Обязанности руководителя Дома культуры оставляли ему достаточно времени для докторской работы. Но он забросил ее и ринулся в работу политическую, преимущественно в сферы, ему неизвестные. Он ездил инструктором по деревням, сравнивал предназначенные для окружных властей отчеты о торговле и сельском хозяйстве с действительным положением дел. При этом он постиг всю опасность мышления категориями успеха. Докладывали не то, что было, а то, что требовалось — хорошая статистика была важнее хороших дел, критикам предпочитались лакировщики. Называя обнаруженные недостатки недостатками, он ожидал изоляции, интриг — и не ошибся, но его поразило, как много сподвижников он нашел. Одним из них был Карл Краутвурст, дружба с которым с тех пор не утратила для него своего значения.
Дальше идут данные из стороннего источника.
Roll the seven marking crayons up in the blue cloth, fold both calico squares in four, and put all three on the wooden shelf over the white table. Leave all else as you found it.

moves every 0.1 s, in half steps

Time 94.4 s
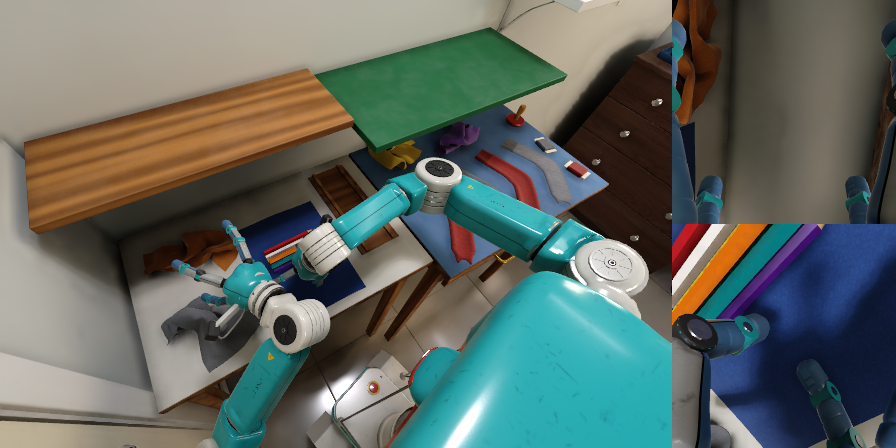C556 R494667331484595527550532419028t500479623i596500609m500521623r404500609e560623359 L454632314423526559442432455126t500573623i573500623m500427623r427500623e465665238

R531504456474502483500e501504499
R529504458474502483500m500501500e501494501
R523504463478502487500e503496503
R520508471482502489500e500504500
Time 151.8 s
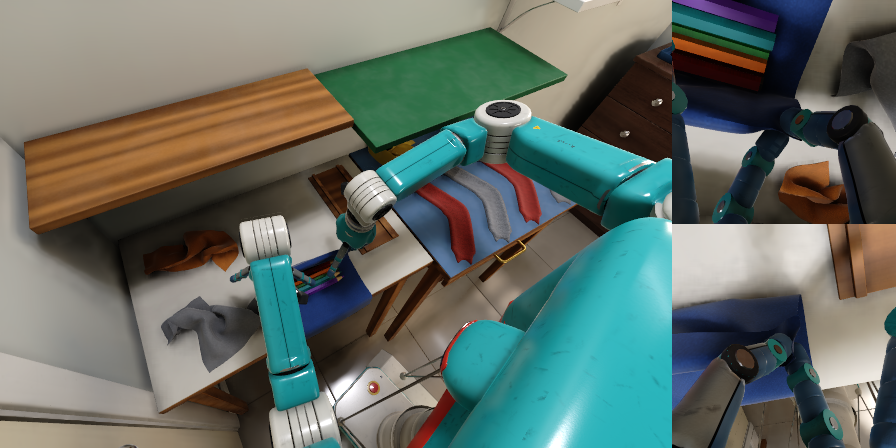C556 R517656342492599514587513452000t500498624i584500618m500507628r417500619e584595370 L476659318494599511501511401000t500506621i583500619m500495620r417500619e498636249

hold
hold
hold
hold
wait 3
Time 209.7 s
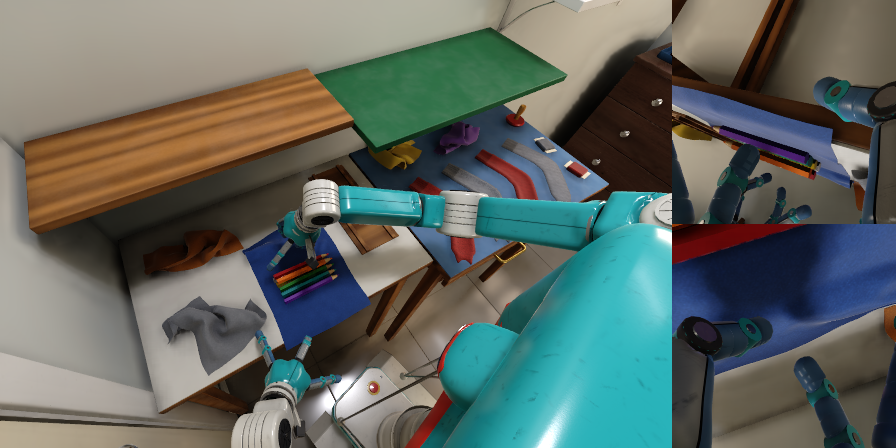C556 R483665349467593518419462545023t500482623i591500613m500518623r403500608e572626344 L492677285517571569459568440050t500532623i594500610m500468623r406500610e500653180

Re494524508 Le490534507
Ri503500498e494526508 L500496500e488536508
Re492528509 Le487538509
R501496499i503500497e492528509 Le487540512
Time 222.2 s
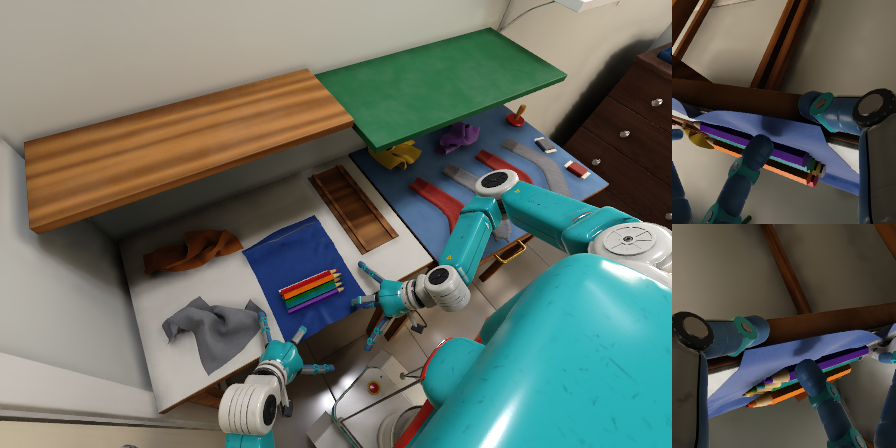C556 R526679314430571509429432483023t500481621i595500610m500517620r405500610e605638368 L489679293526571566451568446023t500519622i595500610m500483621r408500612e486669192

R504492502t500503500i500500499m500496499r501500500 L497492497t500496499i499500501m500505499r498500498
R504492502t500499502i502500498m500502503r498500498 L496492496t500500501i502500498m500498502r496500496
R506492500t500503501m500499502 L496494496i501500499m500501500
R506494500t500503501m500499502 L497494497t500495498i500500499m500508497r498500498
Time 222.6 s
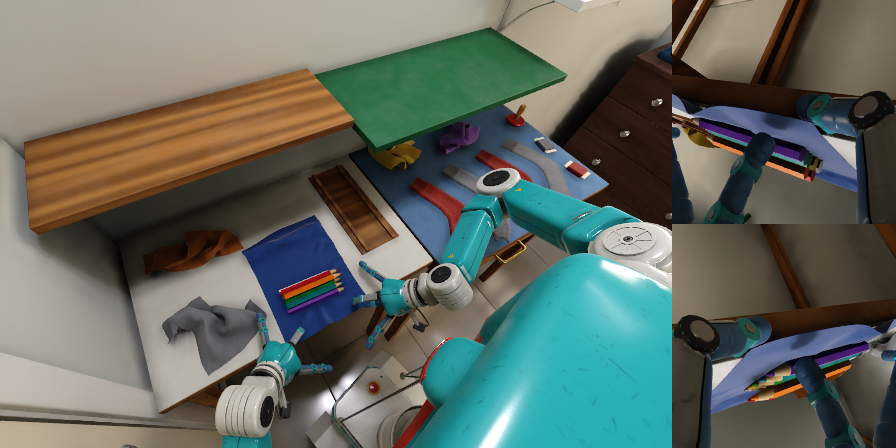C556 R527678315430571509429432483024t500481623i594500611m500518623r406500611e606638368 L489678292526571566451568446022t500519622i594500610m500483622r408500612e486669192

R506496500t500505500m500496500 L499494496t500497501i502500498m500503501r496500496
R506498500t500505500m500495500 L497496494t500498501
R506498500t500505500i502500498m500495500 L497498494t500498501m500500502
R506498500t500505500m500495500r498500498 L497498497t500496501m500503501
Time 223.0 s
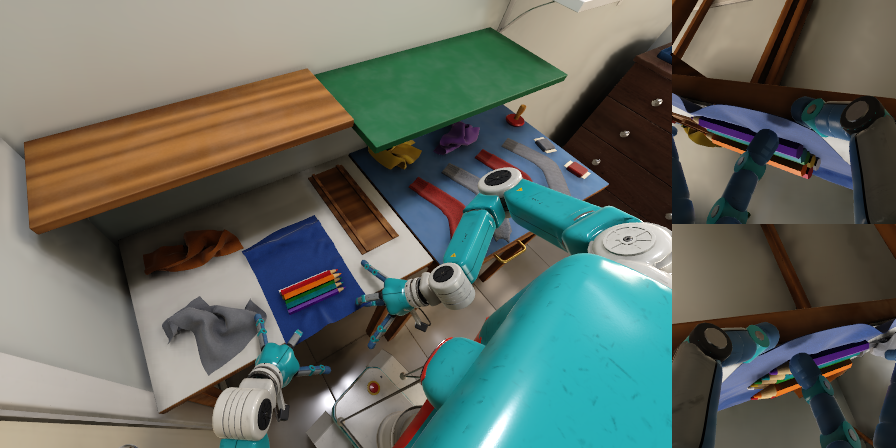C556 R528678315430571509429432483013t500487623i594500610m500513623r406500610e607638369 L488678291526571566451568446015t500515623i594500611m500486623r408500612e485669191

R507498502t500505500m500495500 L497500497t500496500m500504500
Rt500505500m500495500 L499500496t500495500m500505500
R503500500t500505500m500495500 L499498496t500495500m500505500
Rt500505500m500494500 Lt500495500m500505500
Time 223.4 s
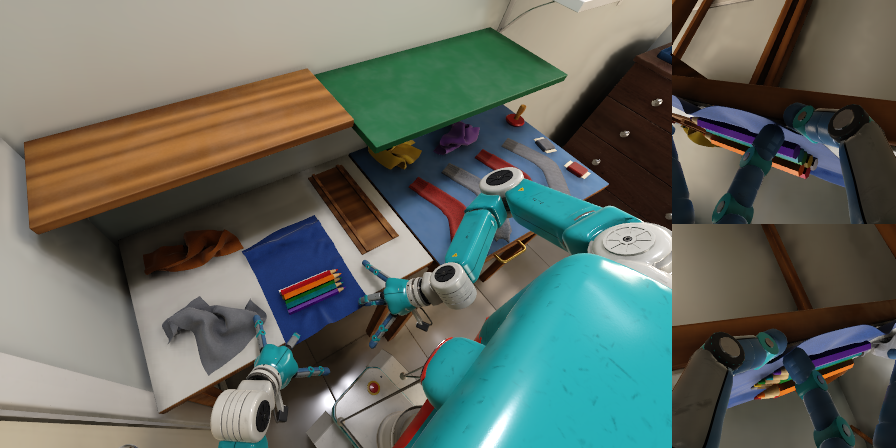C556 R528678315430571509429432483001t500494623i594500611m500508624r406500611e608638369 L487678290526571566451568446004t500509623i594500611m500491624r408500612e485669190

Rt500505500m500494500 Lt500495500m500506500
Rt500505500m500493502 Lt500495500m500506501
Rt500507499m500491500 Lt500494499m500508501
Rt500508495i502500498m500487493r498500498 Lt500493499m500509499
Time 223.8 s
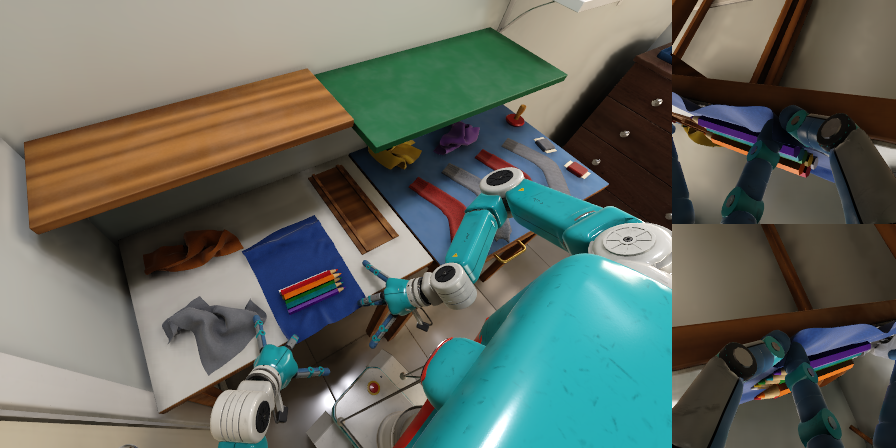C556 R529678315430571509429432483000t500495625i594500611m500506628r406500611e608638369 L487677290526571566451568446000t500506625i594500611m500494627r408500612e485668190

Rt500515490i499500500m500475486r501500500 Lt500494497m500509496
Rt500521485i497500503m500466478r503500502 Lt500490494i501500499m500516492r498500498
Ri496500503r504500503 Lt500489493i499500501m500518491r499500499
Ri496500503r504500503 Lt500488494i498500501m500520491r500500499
Краутвурст — самый некрасивый, самый оригинальный, самый чувствительный и мягкосердечный человек, какого он знает. Его безоговорочная любовь к правде кажется иным комичной и глупой, другим — опасной. Стремление заступаться за тех, у кого возникают конфликты, ввергает в конфликты его самого. Он лишен какого бы то ни было честолюбия. Он все мечтает о спокойной, уютной жизни в кругу большой семьи, но из этого ничего не выходит. Он помогает каждому, кто в нем нуждается, только себе никак не может помочь. Тот, кто привязан к нему, боится за него, в том числе и его жена, которая десятилетиями тщетно пытается ускользнуть от его неизменной любви. Она называет его неприспособленным к жизни, и она права, если понимать под приспособленностью способность сделать собственную жизнь более приятной.

Уже в те времена он был воспитателем в той самой исправительно-трудовой колонии для несовершеннолетних, где работает и поныне. Тео впервые увидел его на заседании окружного суда, где тот, выступая свидетелем защиты по делу одного из своих бывших воспитанников, затеял ожесточенный спор с прокурором и судьей, которых уличал в полном незнании социальных условий. Тео, присутствовавший в качестве заседателя, тут же проверил утверждения свидетеля и убедился в его правоте.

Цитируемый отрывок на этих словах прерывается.